Week 9 - Site Reliability Engineering Flashcards
What does SRE stand for?
Site Reliability Engineering
What does Site Reliability Engineering do?
Work that has historically been done by an operations team, but using engineers with software expertise, and banking on the fact that these engineers are inherently both predisposed to, and have the ability to, design and implement automation with software to replace human labour
Name 5 principles of Site Reliability Engineering.
Embrace risk
Use service level objectives
Use of error budgets
Eliminate toil
Monitoring
What does maximising stability cause?
A reduce in feature deployment speed
An increase in feature deployment cost
Limits feature numbers
What does SLO stand for?
Service Level Objectives
What does SLI stand for?
Service Level Indicators
What are SLOs the target values for?
Service Level Indicators (SLIs)
Give 3 examples of SLIs.
Latency, throughput, uptime
What does publishing SLOs as SLAs do?
Sets expectations about how a service will perform, reducing unfounded complaints about its performance
What does SLA stand for?
Service Level Agreements
How is the error budget calculated?
The expected uptime is agreed (1)
The actual uptime is measured (2)
The error budget is the difference between (1) and (2)
Why is the error budget useful?
It says how much risk is allowed within a quarter. Once the agreed-upon number is exceeded, the team shifts its focus from the development of updates to improving reliability
What type of work counts as toil?
Manual (issuing commands, running scripts)
Repetitive (done over and over again)
Automatable (could be designed away)
Tactical (interrupt-driven and tactical)
Devoid of enduring value (nothing gets better)
Scalable only linearly (with traffic volume)
What is a typical goal for toil?
To keep toil below 50% of each Site Reliability Engineer’s time - at least 50% should be spent on engineering project work that will either reduce future toil or add service features
Monitoring involves collecting, processing, aggregating and displaying real-time quantitative data about a system. What sort of data could this be?
Query counts and types
Error counts and types
Processing times
Server uptimes
What are the four golden signals of monitoring?
Latency (the time for a service to respond)
Traffic (the number of requests/second)
Errors (the number of responses that are errors)
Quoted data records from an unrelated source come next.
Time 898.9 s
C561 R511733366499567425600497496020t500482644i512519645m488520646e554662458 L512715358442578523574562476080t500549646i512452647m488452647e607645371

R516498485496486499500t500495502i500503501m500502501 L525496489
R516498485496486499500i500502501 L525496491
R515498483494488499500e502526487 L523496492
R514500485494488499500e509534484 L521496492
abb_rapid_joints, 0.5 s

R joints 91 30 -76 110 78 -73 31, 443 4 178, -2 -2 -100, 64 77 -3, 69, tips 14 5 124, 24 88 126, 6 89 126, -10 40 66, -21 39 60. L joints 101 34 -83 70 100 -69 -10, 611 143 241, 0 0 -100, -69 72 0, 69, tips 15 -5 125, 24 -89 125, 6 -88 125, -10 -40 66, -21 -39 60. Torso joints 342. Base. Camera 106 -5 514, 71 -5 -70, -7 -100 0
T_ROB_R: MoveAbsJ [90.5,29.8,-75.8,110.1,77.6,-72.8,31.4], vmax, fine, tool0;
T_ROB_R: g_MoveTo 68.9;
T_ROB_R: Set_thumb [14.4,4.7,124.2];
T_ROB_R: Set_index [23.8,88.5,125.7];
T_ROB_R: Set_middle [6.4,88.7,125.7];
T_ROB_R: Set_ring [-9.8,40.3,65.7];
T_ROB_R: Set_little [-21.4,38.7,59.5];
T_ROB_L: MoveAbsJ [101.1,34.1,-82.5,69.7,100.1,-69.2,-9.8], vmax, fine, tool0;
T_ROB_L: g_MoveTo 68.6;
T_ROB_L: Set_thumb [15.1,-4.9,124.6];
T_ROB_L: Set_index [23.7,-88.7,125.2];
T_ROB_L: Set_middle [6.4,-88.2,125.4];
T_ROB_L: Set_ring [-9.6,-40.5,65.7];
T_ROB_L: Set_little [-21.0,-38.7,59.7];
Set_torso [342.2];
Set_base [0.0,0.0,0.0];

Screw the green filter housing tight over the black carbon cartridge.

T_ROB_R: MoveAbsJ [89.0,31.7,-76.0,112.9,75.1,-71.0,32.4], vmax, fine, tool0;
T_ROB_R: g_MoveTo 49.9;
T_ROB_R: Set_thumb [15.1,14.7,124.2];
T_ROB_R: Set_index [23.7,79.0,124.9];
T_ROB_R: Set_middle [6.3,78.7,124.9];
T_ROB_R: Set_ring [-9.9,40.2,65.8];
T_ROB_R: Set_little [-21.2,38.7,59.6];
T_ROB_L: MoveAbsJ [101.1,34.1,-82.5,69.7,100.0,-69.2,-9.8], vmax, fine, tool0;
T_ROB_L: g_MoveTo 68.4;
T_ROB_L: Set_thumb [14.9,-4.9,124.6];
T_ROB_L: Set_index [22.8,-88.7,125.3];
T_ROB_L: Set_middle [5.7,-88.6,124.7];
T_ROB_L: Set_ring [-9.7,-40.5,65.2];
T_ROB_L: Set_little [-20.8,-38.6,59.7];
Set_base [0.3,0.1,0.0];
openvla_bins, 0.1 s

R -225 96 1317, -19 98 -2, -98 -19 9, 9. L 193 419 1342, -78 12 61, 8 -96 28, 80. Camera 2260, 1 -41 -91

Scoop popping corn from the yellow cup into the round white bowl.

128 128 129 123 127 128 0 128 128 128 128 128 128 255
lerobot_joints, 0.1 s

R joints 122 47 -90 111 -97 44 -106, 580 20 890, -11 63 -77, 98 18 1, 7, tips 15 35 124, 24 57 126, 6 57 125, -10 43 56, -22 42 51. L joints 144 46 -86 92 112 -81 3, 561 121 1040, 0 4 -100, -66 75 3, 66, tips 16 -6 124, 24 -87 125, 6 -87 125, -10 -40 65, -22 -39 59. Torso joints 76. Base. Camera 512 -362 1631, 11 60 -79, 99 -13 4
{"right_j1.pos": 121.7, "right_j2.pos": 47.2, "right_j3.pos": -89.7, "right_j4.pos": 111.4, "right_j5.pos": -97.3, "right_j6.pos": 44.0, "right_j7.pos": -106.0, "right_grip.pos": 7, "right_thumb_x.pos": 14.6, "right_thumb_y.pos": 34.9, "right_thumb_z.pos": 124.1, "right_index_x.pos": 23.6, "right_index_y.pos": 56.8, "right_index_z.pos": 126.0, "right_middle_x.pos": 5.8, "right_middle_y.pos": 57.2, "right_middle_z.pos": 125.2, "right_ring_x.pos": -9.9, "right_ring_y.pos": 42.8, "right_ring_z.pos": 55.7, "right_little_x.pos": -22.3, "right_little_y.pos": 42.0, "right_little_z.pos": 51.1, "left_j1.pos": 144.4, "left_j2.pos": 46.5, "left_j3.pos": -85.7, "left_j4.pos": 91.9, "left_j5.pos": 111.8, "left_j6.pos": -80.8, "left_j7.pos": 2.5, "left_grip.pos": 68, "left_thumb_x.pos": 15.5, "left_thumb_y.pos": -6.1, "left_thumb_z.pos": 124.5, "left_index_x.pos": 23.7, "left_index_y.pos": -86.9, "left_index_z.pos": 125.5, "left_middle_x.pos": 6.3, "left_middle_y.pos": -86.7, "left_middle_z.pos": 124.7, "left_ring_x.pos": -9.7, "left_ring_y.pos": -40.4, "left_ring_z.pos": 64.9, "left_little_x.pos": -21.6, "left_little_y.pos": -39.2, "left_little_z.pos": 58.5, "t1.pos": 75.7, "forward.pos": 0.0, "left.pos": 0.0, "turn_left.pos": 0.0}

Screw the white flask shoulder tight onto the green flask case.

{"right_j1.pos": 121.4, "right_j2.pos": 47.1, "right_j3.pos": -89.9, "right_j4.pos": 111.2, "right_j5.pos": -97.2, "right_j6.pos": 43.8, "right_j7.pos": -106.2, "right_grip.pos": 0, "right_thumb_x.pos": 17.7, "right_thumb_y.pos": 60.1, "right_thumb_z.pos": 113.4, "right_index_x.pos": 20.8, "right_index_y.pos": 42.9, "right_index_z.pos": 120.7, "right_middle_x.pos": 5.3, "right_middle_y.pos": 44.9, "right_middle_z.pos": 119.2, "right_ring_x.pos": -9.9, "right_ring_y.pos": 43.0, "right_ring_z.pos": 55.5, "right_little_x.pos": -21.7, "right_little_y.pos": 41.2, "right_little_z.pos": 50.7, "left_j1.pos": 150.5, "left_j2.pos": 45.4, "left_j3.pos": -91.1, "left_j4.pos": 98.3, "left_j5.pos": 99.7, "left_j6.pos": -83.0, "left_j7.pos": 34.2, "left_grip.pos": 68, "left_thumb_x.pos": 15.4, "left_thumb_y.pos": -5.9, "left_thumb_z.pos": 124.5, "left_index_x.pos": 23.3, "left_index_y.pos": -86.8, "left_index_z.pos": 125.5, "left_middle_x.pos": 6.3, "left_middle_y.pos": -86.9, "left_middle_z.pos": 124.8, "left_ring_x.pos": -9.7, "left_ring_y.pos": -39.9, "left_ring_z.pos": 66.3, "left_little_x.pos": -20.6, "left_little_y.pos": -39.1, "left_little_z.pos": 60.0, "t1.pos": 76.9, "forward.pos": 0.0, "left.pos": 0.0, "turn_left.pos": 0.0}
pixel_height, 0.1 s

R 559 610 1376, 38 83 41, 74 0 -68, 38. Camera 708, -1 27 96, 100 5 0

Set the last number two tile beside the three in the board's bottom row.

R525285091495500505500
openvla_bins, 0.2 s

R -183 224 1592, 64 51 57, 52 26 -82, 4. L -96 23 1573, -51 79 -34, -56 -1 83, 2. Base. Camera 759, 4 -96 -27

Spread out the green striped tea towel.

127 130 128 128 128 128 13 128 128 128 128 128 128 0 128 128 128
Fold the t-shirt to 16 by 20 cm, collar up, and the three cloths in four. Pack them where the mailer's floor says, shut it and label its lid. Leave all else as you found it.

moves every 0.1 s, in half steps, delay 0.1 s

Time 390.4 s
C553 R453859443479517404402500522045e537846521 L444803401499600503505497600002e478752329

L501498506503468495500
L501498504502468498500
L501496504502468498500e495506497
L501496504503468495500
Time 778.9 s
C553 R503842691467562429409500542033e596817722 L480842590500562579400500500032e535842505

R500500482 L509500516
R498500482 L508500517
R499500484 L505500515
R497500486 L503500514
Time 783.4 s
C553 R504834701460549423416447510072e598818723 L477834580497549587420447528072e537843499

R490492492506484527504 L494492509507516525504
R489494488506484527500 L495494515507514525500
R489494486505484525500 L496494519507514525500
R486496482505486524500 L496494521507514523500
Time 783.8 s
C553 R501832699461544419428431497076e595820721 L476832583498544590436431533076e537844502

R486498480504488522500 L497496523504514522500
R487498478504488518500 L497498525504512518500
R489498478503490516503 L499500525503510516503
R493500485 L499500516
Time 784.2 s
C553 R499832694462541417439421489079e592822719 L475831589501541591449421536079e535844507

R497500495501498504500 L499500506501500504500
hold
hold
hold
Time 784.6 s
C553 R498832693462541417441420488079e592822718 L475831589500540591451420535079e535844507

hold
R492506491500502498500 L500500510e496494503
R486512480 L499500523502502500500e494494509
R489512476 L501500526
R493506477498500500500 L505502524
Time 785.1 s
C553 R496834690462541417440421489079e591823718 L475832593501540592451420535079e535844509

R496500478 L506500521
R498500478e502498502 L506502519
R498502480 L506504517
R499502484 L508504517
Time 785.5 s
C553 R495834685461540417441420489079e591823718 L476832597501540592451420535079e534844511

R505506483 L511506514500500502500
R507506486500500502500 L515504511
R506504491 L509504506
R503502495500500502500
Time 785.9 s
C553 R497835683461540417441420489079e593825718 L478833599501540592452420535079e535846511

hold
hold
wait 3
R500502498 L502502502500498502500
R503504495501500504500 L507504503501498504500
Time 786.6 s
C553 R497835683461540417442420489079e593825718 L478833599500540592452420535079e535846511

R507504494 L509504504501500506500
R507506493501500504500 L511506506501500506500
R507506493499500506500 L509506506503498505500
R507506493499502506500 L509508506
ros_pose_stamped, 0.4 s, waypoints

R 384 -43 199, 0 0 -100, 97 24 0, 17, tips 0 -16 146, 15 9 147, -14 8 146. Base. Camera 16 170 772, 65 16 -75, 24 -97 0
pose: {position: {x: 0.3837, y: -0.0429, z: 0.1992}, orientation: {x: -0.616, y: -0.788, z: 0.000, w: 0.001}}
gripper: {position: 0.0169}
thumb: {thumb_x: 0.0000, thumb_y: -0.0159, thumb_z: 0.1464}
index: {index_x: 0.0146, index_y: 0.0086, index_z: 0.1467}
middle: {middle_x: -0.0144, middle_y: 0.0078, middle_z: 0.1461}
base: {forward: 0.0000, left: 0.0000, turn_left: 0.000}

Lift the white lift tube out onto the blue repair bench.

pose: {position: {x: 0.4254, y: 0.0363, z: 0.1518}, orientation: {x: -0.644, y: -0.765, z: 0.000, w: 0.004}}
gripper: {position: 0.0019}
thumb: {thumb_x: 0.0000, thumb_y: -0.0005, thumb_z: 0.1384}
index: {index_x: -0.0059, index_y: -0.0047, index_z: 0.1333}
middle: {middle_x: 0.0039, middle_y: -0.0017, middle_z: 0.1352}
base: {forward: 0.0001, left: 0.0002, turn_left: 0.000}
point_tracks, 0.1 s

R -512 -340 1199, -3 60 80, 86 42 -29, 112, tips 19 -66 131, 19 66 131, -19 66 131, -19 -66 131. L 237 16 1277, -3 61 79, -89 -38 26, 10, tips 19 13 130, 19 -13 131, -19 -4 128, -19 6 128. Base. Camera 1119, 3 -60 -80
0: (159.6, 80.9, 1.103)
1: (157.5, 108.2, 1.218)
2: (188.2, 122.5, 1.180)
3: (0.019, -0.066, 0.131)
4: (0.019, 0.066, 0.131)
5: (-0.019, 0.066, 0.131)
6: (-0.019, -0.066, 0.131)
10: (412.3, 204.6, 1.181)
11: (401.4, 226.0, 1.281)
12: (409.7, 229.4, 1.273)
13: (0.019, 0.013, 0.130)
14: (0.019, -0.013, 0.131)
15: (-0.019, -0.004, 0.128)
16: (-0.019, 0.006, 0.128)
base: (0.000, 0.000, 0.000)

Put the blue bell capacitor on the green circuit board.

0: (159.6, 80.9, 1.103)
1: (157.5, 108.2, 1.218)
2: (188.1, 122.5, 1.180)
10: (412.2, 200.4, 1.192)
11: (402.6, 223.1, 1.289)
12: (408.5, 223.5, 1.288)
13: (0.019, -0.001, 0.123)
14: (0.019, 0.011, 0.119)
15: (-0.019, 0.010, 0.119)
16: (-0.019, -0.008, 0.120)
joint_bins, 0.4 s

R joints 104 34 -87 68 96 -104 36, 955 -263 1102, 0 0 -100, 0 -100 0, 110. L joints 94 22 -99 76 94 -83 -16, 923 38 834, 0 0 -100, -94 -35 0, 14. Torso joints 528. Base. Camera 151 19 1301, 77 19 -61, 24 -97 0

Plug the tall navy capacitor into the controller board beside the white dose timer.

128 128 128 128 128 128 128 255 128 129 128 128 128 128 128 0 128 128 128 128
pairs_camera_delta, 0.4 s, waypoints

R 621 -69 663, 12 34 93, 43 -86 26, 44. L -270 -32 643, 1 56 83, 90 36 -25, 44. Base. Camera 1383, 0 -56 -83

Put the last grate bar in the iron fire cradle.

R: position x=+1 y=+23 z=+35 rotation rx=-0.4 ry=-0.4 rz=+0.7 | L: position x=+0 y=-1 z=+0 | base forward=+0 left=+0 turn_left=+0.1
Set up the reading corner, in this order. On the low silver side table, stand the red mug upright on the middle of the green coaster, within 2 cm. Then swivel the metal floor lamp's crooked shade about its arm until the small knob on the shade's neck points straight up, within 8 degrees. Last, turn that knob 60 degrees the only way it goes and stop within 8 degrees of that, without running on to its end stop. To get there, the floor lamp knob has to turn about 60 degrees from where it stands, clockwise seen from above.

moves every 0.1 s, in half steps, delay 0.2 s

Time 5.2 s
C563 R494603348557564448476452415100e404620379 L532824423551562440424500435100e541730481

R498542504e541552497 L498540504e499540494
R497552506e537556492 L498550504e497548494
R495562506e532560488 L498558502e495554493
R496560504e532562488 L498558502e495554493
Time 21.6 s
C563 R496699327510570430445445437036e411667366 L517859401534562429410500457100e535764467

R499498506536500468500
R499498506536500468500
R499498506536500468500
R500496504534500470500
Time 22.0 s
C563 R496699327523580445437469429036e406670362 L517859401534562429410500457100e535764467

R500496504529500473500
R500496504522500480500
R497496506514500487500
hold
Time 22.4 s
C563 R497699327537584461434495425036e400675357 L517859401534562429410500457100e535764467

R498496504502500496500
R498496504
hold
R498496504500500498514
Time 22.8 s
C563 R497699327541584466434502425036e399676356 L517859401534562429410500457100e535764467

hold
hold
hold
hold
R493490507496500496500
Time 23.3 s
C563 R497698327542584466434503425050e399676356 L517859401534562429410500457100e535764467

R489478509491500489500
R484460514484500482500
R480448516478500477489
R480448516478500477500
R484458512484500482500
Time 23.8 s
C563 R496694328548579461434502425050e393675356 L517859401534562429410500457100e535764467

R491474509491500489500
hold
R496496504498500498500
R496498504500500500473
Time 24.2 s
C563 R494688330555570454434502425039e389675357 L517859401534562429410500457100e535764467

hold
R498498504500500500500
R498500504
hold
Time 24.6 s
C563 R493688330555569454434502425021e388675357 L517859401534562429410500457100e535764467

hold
Saturation (the fraction of system capacity in use)
Name 5 practices of SRE.
Blameless postmortems
Managing incidents
Emergency response
Being on-call
Practical alerting
What does a pull model of data collection do?
Provides one way to monitor large systems - a monitoring device regularly requests service data, often through a “/health” endpoint. Hard to scale as the monitoring service must know about every individual service
What does a push model of data collection do?
Provides another way to monitor large systems - a service regularly sends data to a monitoring service (perhaps to a flat file (logs) or to a time-series database (metrics). Easier to scale as every individual service only needs to know about the monitoring service
How long should it take an SRE to cope with a user-facing incident?
5 minutes
How long should it take an SRE to cope with systems incidents other than user-facing ones?
30 minutes
What does a proper response take?
A playbook, regular rehearsal and training
What does a proactive approach to emergency response involve?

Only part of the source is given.